Newsworld affairs

Rwanda Migrant Deal: UK PM Labels It Ineffective, Flights Delayed

The first deportation flights from the UK to Rwanda will not take off.

The former British Prime Minister had promised to depart the UK by early July, but his party’s defeat in the most recent election has derailed his plans.

However, Rwanda was fully prepared to receive the deported asylum applicants.

Speaking on Saturday (Jul. 6), newly elected Prime Minister Keir Starmer said the asylum and migration plan, which was first agreed in 2022, was never implemented.

“It has never served as a deterrent. Almost the opposite, because everyone, particularly the gangs that run this, realized that the chances of ever going to Rwanda were so tiny, less than 1%, that it was never a deterrent.

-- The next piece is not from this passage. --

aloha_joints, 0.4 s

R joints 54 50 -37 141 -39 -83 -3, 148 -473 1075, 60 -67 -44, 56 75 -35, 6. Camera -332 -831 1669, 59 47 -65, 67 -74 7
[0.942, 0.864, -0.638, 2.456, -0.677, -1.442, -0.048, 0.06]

The options included not going, not getting processed, and staying here. As a result, you will get compensated for your lodging for an extremely long period. It has had the precise opposite impact. And I’m not going to keep using gimmicks that aren’t effective deterrents.”
The Rwanda plan said that asylum applications from some migrants crossing the English Channel to reach Britain would be processed in Rwanda.

The Conservatives portrayed the agreement as “a significant deterrent” to prevent individuals from crossing the English Channel to enter the UK.The deal’s cost was also controversial; the UK government’s spending watchdog, the National Audit Office, reported in March that up to $190,000 would be paid for each person transported to Rwanda over a five-year period.

Rwandan Gatete Ruhumuliza, a consultant, regrets abandoning the plan.

“All we know is that because we were ourselves refugees, we cannot abuse them. I was born in exile, as were my mother and father. Our current president was reared in exile, leaving when he was four or five. There is scarcely any Rwandan intellectuals or people who have not been exiled. This is a topic important to our hearts.”
If the migrants who were deported to Rwanda had applied unsuccessfully, they could have remained in the eastern African country.

In 2023, approximately 29,000 migrants crossed the British Channel.

Kigali has yet to react to the cancellation of the proposal.